We hear your heart and the deep love you have for this man, and we join you in bringing this matter before the Lord. Courtship is a sacred season of discernment, where two believers seek God’s will together, growing in faith and unity before entering into the covenant of marriage. It is beautiful that you both profess Christ, but we must also acknowledge the seriousness of aligning not just in love, but in truth. Scripture warns us, "Do not be unequally yoked with unbelievers. For what fellowship have righteousness and iniquity? Or what communion has light with darkness?" (2 Corinthians 6:14). While your beloved is a professing believer, his adherence to false theology is a matter of grave concern, for what we believe shapes how we live, love, and lead in marriage.
The fact that these wrong beliefs may stem from past hurts does not excuse them, it only underscores the need for healing and truth to prevail. Jesus said, "You will know the truth, and the truth will make you free" (John 8:32). False doctrine is not merely a difference of opinion; it is a distortion of God’s Word that can lead hearts astray. We must lovingly but firmly stand on Scripture, for "if anyone preaches any other gospel to you than that which you have received, let him be accursed" (Galatians 1:9). The books he gave you, though well-intentioned, contain error, and you are right to address this. It is not judgmental to speak the truth in love, it is an act of love, for "faithful are the wounds of a friend" (Proverbs 27:6).

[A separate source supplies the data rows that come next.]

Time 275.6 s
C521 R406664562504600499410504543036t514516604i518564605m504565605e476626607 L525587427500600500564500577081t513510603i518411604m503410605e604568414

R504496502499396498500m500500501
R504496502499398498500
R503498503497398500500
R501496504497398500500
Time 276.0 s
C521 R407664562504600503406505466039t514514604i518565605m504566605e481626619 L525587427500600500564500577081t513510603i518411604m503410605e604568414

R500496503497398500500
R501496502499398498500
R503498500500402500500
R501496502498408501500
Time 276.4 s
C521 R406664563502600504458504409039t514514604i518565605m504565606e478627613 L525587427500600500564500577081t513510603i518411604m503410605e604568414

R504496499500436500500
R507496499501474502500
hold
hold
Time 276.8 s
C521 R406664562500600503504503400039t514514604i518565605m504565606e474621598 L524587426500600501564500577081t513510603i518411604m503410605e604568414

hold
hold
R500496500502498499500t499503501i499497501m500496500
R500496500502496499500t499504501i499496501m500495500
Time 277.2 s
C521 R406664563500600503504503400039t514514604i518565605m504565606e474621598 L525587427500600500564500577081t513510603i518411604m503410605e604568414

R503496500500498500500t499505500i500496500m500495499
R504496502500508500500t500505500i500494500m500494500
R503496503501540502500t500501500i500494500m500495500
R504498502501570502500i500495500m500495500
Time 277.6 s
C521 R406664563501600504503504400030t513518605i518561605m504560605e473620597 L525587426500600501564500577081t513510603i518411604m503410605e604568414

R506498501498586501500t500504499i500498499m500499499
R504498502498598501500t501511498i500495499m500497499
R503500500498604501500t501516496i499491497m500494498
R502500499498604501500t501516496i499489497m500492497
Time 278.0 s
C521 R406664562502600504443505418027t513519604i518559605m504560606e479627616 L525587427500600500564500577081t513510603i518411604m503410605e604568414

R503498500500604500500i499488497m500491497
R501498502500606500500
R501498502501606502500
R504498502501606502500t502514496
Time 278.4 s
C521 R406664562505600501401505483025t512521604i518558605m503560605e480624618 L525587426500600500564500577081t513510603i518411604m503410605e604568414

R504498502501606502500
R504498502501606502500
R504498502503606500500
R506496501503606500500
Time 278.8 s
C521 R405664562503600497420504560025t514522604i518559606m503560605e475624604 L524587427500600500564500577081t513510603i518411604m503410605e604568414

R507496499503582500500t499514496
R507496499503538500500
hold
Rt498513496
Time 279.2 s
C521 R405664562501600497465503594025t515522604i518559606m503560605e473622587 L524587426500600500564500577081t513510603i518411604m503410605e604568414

We also want to gently remind you that your desire to be with him must not overshadow your commitment to God’s standards. Love is not merely an emotion; it is a choice to honor God first. "Do not love the world or the things in the world. If anyone loves the world, the Father’s love is not in him" (1 John 2:15). If his beliefs do not align with Scripture, you must ask yourself, and more importantly, ask God, whether this is the man He has called you to marry. Marriage is a reflection of Christ and the Church (Ephesians 5:22-33), and a union built on conflicting foundations will struggle to stand.
Let us pray together:
Heavenly Father, we come before You with heavy hearts, lifting up this courtship before Your throne. Lord, we thank You for the love You have placed in this sister’s heart for this man, and we ask that You would move mightily in his life. Father, we rebuke every lie, every false belief, and every stronghold that has taken root in his mind due to past hurts. We declare that the spirit of truth would break through, that Your Word would be a lamp to his feet and a light to his path (Psalm 119:105). Soften his heart, Lord, and open his eyes to see the truth of Your Scripture. Give him a hunger and thirst for righteousness (Matthew 5:6), and let him be transformed by the renewing of his mind (Romans 12:2).
We also pray for wisdom and discernment for this sister. Give her the courage to speak the truth in love, even when it is difficult. Help her to stand firm on Your Word, knowing that Your commands are for her good (Deuteronomy 10:13). If this man is not the one You have for her, Lord, give her the strength to walk away, trusting that You have someone better prepared for her. But if he is the one, work in him powerfully, Lord, to align his heart and mind with Yours.
Father, we ask that You would guard their hearts from impurity. Remind them that courtship is a time of preparation for marriage, not an opportunity to indulge in the flesh. Help them to flee from sexual immorality (1 Corinthians 6:18) and to honor You with their bodies, which are temples of the Holy Spirit (1 Corinthians 6:19-20). Let their relationship be marked by purity, holiness, and a shared commitment to Your truth.
We ask all these things in the mighty name of Jesus Christ, the Way, the Truth, and the Life (John 14:6). There is no other name by which we can come to You, Father, and no other name by which we can be saved (Acts 4:12). We trust in Your perfect will and timing, knowing that You work all things together for good for those who love You (Romans 8:28). Amen.
We encourage you to seek counsel from a trusted pastor or mature believer who can help guide you through this season. Proverbs 11:14 tells us, "Where there is no counsel, the people fall; but in the multitude of counselors there is safety." Do not walk this path alone. Continue to pray fervently, not just for his beliefs to change, but for his heart to be fully surrendered to Christ. And remember, "Trust in the Lord with all your heart, and lean not on your own understanding; in all your ways acknowledge Him, and He shall direct your paths" (Proverbs 3:5-6). God’s will is perfect, and His plans for you are good. Trust Him with this courtship, and with your future.